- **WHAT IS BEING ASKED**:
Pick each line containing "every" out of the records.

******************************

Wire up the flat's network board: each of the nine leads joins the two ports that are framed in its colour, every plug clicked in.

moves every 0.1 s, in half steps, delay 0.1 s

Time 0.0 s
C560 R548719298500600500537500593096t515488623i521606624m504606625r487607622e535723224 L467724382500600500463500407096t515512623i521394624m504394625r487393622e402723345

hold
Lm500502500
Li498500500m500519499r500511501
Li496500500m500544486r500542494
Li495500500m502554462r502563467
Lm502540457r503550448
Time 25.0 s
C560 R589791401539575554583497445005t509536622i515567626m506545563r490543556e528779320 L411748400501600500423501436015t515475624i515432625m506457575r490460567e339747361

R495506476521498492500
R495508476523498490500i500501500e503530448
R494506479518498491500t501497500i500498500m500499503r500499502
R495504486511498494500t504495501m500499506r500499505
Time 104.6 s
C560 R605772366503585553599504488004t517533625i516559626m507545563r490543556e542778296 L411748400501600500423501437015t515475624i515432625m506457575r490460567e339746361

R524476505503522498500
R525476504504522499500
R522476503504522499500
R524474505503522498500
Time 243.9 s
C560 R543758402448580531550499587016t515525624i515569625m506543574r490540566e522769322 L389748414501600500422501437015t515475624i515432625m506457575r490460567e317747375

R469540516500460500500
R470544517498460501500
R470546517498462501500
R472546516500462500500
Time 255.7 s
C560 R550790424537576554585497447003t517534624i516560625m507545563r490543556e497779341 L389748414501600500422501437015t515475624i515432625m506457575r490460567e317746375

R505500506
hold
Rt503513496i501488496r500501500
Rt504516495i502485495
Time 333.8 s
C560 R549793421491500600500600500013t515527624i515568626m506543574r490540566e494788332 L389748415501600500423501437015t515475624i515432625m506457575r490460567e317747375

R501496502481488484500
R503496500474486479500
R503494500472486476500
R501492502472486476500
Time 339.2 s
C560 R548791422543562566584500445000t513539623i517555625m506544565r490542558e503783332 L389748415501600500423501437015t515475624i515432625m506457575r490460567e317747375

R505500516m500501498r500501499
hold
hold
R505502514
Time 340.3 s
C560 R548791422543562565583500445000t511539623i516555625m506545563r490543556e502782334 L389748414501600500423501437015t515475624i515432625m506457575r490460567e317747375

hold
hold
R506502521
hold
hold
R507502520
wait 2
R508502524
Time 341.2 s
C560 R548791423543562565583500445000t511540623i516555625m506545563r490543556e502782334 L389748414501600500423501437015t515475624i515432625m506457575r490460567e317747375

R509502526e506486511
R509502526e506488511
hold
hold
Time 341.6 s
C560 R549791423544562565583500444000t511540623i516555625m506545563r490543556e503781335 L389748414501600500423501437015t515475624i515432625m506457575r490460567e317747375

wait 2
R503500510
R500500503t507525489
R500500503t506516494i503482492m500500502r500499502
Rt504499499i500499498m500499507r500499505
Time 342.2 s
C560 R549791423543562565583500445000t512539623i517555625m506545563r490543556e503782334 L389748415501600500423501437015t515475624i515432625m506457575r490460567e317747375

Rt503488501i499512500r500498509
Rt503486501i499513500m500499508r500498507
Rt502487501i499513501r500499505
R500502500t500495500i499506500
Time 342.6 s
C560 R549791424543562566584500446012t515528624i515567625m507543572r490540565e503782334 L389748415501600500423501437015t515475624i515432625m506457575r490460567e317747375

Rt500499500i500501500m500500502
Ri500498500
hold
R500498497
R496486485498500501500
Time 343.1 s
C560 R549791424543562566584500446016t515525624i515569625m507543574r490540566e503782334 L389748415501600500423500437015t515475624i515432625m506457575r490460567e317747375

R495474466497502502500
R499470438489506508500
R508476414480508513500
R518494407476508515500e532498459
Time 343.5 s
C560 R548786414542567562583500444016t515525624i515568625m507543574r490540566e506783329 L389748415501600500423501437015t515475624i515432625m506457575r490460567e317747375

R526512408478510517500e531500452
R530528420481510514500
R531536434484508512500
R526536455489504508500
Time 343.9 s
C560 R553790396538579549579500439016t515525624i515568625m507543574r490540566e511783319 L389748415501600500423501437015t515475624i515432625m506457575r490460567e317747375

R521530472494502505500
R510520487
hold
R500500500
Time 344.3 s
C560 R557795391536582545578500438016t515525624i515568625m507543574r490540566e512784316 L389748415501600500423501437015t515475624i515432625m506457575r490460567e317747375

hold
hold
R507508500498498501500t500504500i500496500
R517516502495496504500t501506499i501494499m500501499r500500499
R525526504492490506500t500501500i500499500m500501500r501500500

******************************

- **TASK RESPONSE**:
Wire up the flat's network board: each of the nine leads joins the two ports that are framed in its colour, every plug clicked in.
moves every 0.1 s, in half steps, delay 0.1 s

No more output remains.